Par contre, quand l’emploi de Sophie se trouve menacé par la concurrence d’Uber, ses grognements se mettent au garde-à-vous pour rejoindre la troupe de ceux de ses collègues. Ensemble, ils peuvent créer un étrange embouteillage, pour faire avancer les choses.

Émie, 23 ans, est en dernière année de master. Ce week-end, elle troque son sac à dos pour celui de rando, ses montagnes de cours pour celles des Alpes. C’est plein d’entrain qu’elle s’enfonce pour une spéléo dans les couloirs du métro. Annonce. Grève des services de transport. Forcément aujourd’hui, ils le font exprès, c’est pas possible. Les bougonneries individuelles se font sur le quai plus nombreuses que les chewing-gums écrasés. Tant pis, sa randonnée commence plus tôt que prévu, heureusement qu’elle a pris de la marge. L’horloge de la gare se profile, les aiguilles sont bloquées. Comme un mauvais signe. Émie tombe dans le panneau d’affichage. Annulé. Grève SNCF. La soupape de sa bienséance se propulse sous la pression des insultes. Le champ lexical de la fainéantise épuisé, elle est poussée à partager son vain agacement avec son répertoire, son réseau Facebook, Twitter. Son entrain initial n’étant pas grande vitesse, elle passera le week-end à protester sous la couette.

Par contre, après avoir goûté à son tour à l’emploi, la musique grinçante de ses ronchonnements s’accorde à celle des grévistes, elle comprend leur lutte pour des conditions de travail saines. Ensemble, ils peuvent randonner sur les boulevards pour soulever des montagnes.

Bernard, 67 ans, est propriétaire du groupe LVMH. Ce matin, il s’est réveillé tôt, les pieds froids, parce que son poêle à bois n’a pas fonctionné dans la nuit. Il a passé la matinée à tenter de se réchauffer, et en oublie le goût de son homard au déjeuner. En y revenant, il s’aperçoit qu’il est mal assaisonné. Ses sourcils se froncent, ses mots se durcissent. Il s’irrite. Il souhaite se reposer un peu pour rattraper ses heures de sommeil volées, mais les travaux d’agrandissement de son hammam font trop de bruit. Les ouvriers n’entendent même pas ses remontrances.

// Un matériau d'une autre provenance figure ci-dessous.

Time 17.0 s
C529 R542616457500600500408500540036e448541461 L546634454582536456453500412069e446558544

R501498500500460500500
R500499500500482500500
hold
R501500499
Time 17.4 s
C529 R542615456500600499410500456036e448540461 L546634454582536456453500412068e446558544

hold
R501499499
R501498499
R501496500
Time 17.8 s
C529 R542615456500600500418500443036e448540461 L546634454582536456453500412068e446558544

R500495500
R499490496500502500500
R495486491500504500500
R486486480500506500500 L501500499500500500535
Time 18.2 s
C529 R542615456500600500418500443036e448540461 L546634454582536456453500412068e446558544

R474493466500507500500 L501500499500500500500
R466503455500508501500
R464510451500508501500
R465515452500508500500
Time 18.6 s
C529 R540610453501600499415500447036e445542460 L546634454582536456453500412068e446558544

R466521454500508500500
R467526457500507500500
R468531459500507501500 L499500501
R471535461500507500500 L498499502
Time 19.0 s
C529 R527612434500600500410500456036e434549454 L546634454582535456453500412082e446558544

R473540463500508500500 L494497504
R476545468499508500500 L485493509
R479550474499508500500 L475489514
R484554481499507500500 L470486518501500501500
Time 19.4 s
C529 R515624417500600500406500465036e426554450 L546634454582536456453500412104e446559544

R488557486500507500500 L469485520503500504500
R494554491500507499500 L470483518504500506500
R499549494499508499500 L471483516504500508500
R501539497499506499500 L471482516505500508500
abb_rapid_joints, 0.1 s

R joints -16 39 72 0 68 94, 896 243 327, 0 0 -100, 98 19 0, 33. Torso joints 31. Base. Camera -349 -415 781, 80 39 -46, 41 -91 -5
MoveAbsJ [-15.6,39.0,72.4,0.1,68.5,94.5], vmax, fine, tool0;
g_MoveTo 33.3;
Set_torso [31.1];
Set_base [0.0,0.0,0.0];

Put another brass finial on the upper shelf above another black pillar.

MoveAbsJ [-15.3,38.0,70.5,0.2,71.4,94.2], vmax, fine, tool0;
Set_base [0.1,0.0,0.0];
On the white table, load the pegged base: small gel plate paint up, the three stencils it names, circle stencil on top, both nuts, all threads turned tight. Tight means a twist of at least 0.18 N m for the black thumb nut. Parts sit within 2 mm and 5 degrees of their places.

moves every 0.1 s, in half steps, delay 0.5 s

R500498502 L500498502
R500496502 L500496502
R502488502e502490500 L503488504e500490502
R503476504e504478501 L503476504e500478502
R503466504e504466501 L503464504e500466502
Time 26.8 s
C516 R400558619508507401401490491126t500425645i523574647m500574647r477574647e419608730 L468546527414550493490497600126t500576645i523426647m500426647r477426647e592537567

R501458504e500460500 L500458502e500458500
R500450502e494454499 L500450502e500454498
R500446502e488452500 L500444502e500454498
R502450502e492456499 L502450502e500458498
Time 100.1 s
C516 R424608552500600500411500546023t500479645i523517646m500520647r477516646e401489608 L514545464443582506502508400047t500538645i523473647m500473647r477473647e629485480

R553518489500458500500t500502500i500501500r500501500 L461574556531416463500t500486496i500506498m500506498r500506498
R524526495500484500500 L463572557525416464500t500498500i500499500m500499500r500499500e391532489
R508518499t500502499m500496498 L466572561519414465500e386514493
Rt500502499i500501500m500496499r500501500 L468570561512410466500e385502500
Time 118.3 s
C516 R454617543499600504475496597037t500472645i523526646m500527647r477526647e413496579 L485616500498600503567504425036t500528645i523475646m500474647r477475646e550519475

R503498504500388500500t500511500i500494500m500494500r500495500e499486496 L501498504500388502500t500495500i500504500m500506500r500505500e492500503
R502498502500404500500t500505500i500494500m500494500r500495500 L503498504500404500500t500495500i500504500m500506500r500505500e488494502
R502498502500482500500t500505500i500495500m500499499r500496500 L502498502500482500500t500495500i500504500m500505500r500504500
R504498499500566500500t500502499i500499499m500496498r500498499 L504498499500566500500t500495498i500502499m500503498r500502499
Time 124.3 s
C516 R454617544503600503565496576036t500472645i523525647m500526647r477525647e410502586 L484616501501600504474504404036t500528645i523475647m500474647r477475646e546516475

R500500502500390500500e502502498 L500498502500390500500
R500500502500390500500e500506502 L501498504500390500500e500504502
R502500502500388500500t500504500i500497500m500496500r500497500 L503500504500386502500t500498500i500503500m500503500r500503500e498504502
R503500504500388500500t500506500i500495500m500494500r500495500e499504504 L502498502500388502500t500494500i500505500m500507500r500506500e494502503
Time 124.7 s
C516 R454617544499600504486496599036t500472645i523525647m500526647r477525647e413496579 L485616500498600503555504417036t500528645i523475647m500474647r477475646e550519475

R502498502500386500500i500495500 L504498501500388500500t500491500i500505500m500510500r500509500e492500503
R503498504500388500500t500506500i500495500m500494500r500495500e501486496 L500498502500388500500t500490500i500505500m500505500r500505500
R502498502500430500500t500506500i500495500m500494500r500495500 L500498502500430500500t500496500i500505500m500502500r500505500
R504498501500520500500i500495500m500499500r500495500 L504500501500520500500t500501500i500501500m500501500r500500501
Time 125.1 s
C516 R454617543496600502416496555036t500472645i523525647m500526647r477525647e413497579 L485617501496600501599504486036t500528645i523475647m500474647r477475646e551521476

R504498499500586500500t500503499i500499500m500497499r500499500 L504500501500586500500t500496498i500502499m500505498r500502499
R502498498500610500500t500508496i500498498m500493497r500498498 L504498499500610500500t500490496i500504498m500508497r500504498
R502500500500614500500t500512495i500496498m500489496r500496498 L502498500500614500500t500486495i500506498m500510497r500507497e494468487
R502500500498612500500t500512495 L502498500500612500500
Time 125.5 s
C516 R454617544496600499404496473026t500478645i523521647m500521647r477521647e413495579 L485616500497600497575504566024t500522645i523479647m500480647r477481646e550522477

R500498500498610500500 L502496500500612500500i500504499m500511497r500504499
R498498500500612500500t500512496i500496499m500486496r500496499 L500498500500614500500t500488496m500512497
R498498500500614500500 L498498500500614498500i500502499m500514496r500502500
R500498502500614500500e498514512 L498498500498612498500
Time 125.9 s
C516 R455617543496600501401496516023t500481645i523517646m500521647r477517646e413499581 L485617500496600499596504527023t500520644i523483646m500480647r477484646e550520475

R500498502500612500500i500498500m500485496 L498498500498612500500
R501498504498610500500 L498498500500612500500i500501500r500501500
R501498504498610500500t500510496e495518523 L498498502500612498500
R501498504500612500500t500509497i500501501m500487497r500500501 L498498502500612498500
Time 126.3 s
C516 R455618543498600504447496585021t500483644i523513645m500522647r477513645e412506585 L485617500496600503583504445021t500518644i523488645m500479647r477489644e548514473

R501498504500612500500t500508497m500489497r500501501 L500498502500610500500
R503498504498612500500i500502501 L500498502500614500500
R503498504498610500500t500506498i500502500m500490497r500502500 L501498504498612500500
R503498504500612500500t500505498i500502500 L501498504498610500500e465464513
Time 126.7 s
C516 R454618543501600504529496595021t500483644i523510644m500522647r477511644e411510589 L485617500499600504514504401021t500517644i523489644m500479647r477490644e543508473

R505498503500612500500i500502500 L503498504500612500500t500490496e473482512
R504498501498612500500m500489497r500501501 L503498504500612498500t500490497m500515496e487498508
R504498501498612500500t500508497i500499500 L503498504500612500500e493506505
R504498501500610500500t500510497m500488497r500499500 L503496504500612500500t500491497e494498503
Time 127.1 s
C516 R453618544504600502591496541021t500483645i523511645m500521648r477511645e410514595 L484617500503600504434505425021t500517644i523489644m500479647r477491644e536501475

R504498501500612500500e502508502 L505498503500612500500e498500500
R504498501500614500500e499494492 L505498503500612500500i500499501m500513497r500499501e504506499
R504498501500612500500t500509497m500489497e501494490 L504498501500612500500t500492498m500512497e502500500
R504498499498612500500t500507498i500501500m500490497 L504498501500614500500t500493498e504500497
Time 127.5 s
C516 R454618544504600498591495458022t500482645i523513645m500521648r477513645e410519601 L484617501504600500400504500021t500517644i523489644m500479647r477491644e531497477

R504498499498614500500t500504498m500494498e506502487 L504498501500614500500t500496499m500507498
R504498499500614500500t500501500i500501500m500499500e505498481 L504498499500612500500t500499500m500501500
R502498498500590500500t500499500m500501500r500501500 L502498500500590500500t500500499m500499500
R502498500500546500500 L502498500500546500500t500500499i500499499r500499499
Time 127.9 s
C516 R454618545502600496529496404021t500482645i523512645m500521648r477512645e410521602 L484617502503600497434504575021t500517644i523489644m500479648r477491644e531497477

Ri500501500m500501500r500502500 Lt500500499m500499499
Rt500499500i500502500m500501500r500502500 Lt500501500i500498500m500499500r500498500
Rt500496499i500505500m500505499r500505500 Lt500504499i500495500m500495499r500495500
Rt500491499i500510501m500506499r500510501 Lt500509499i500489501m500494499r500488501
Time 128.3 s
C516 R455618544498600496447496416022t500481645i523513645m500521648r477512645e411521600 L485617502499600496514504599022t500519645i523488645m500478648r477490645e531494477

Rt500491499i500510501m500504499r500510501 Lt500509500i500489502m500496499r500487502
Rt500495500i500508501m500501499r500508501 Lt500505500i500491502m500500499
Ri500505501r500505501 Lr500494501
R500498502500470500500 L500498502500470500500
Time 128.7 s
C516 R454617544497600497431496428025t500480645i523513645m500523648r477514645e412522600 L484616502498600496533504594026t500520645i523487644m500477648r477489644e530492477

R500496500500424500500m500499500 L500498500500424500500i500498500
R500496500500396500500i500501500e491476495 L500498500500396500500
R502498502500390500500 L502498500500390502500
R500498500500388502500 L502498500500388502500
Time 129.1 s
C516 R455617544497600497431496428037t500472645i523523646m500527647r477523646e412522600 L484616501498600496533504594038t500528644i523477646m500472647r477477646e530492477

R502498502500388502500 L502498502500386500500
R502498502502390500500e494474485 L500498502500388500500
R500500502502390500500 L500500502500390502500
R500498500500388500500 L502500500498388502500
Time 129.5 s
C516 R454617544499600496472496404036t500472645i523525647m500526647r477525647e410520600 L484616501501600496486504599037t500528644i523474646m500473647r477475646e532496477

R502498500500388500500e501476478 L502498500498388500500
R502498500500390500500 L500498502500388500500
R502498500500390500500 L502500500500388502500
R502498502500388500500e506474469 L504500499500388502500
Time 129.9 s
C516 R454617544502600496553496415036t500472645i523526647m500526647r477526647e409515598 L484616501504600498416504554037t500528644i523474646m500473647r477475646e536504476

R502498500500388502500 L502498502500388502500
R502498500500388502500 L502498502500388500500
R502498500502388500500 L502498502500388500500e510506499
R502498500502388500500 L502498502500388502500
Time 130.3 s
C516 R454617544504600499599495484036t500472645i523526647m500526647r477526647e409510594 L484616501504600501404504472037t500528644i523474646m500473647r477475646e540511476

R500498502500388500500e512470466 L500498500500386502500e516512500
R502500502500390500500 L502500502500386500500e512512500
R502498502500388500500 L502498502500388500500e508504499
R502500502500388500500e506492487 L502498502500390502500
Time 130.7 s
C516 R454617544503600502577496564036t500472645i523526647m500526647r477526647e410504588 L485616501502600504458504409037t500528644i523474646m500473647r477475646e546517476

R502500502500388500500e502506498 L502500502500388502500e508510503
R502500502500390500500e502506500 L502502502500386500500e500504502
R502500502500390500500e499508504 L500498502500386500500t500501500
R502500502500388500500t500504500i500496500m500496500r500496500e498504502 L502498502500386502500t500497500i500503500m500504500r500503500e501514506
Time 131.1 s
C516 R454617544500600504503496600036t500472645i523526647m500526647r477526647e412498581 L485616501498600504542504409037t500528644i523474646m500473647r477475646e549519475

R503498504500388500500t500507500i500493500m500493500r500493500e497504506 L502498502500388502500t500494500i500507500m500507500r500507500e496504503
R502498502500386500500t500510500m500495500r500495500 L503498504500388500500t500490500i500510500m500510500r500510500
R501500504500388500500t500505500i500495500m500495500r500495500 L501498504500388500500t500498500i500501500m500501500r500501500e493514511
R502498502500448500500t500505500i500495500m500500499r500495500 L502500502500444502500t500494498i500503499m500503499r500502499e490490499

Il s’empare du journal. Un article vante le succès de « Merci patron ! ». Son visage prend la teinte violette de ses orteils un peu plus tôt. Les pellicules du film ont servi de combustible. Dehors, le grondement des engins s’efface sous celui d’une foule en marche. Les flammèches échauffées des ras-le-bol solitaires se sont rassemblées, embrasées. Les gens se jettent dans les flammes, comme des torches humaines, pour brûler les accords archaïques, les constitutions périmées, les conventions dépassées. La fumée s’élève jusqu’aux narines de Bernard. Il préférait encore son homard mal salé. La colère le menace, une colère nouvelle, unie, dense, qui s’entretient et grossit et vrombit. Une à une, les bûches des rancœurs isolées, des espoirs esseulés, se ruent dans l’âtre pour la faire sauter. L’incendie commence à lui chauffer sérieusement les chevilles. Tout seul, il ne peut rien faire. Tout seul, il a peur d’être démasqué. Il y a de quoi se mettre en rogne.